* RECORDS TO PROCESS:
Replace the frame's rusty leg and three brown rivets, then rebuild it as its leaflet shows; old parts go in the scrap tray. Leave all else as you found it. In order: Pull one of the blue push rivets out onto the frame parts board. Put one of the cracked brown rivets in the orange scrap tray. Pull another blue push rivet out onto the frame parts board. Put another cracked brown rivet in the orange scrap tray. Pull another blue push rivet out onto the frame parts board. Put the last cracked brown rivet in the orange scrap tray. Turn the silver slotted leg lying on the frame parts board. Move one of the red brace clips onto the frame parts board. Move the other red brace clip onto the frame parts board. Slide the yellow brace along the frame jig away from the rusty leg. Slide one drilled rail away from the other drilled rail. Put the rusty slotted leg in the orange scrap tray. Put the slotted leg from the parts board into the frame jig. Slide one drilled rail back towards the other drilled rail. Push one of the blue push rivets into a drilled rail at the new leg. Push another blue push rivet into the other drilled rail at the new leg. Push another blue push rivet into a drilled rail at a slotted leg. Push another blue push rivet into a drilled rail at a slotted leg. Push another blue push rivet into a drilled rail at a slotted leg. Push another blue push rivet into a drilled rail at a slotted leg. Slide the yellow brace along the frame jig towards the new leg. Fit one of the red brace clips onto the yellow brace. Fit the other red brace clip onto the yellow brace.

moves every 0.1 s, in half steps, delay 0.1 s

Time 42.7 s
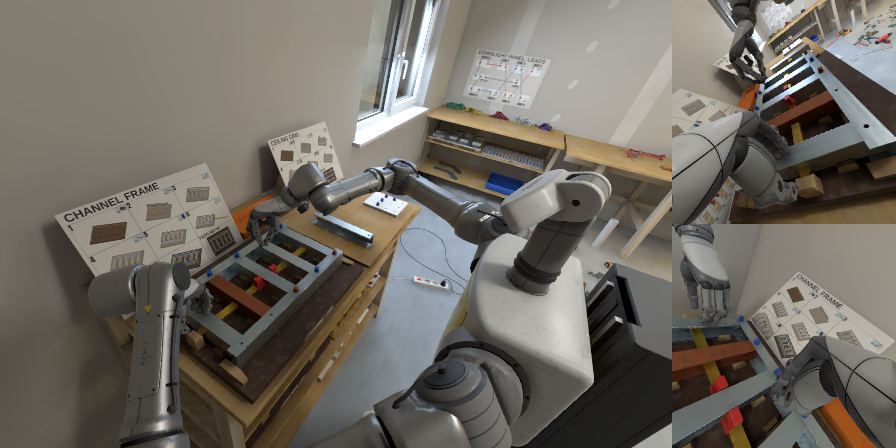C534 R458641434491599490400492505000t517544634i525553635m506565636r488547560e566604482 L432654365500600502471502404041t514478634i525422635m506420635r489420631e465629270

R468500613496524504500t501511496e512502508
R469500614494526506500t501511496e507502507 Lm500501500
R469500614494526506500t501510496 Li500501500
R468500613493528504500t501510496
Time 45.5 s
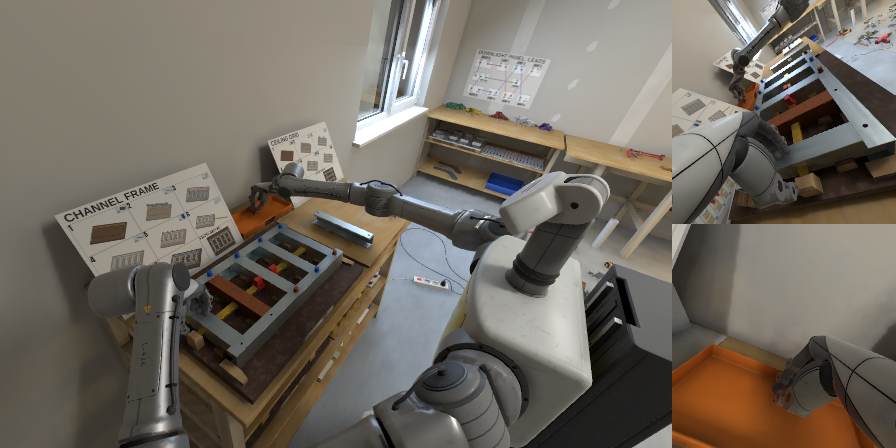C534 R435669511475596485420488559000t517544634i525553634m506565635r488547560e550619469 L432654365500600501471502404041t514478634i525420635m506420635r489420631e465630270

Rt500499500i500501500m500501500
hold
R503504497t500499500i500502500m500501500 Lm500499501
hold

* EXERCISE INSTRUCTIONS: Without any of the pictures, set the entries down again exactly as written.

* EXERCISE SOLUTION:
Replace the frame's rusty leg and three brown rivets, then rebuild it as its leaflet shows; old parts go in the scrap tray. Leave all else as you found it. In order: Pull one of the blue push rivets out onto the frame parts board. Put one of the cracked brown rivets in the orange scrap tray. Pull another blue push rivet out onto the frame parts board. Put another cracked brown rivet in the orange scrap tray. Pull another blue push rivet out onto the frame parts board. Put the last cracked brown rivet in the orange scrap tray. Turn the silver slotted leg lying on the frame parts board. Move one of the red brace clips onto the frame parts board. Move the other red brace clip onto the frame parts board. Slide the yellow brace along the frame jig away from the rusty leg. Slide one drilled rail away from the other drilled rail. Put the rusty slotted leg in the orange scrap tray. Put the slotted leg from the parts board into the frame jig. Slide one drilled rail back towards the other drilled rail. Push one of the blue push rivets into a drilled rail at the new leg. Push another blue push rivet into the other drilled rail at the new leg. Push another blue push rivet into a drilled rail at a slotted leg. Push another blue push rivet into a drilled rail at a slotted leg. Push another blue push rivet into a drilled rail at a slotted leg. Push another blue push rivet into a drilled rail at a slotted leg. Slide the yellow brace along the frame jig towards the new leg. Fit one of the red brace clips onto the yellow brace. Fit the other red brace clip onto the yellow brace.

moves every 0.1 s, in half steps, delay 0.1 s

Time 42.7 s
C534 R458641434491599490400492505000t517544634i525553635m506565636r488547560e566604482 L432654365500600502471502404041t514478634i525422635m506420635r489420631e465629270

R468500613496524504500t501511496e512502508
R469500614494526506500t501511496e507502507 Lm500501500
R469500614494526506500t501510496 Li500501500
R468500613493528504500t501510496
Time 45.5 s
C534 R435669511475596485420488559000t517544634i525553634m506565635r488547560e550619469 L432654365500600501471502404041t514478634i525420635m506420635r489420631e465630270

Rt500499500i500501500m500501500
hold
R503504497t500499500i500502500m500501500 Lm500499501
hold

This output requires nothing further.